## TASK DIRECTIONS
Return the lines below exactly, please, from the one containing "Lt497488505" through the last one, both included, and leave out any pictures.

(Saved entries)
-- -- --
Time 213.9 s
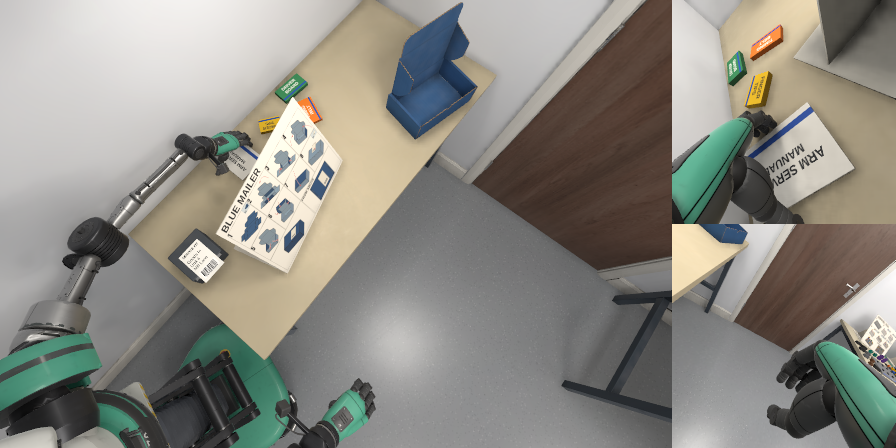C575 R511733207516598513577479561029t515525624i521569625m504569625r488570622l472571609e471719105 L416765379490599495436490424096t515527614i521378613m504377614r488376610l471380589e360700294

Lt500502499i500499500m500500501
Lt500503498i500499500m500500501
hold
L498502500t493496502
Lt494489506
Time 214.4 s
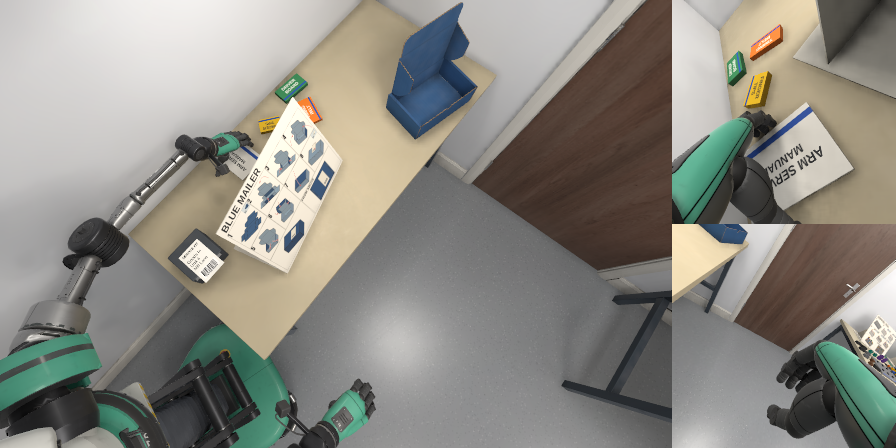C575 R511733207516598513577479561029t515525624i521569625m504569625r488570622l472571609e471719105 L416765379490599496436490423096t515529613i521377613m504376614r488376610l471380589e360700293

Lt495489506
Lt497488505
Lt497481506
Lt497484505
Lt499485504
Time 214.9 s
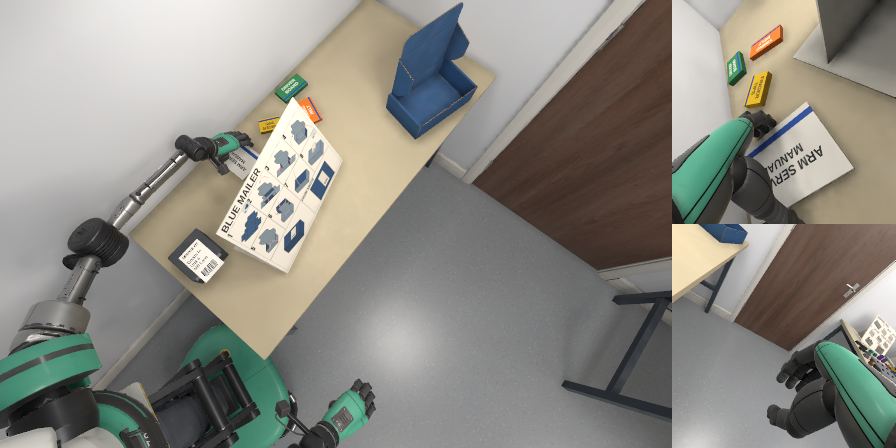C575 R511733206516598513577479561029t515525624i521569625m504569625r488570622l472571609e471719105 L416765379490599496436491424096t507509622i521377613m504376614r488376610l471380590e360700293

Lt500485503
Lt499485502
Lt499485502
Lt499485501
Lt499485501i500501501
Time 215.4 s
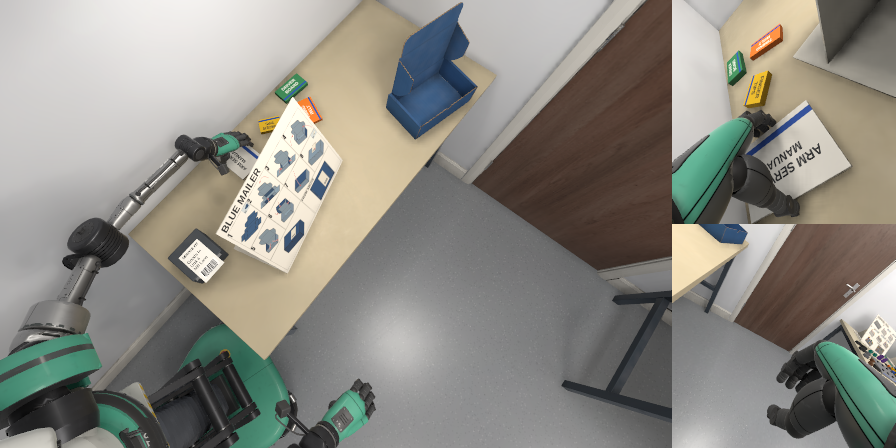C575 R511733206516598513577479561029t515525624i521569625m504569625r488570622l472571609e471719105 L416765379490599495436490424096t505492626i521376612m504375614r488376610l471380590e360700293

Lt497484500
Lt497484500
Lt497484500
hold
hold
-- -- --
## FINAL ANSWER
Lt497488505
Lt497481506
Lt497484505
Lt499485504
Time 214.9 s
C575 R511733206516598513577479561029t515525624i521569625m504569625r488570622l472571609e471719105 L416765379490599496436491424096t507509622i521377613m504376614r488376610l471380590e360700293

Lt500485503
Lt499485502
Lt499485502
Lt499485501
Lt499485501i500501501
Time 215.4 s
C575 R511733206516598513577479561029t515525624i521569625m504569625r488570622l472571609e471719105 L416765379490599495436490424096t505492626i521376612m504375614r488376610l471380590e360700293

Lt497484500
Lt497484500
Lt497484500
hold
hold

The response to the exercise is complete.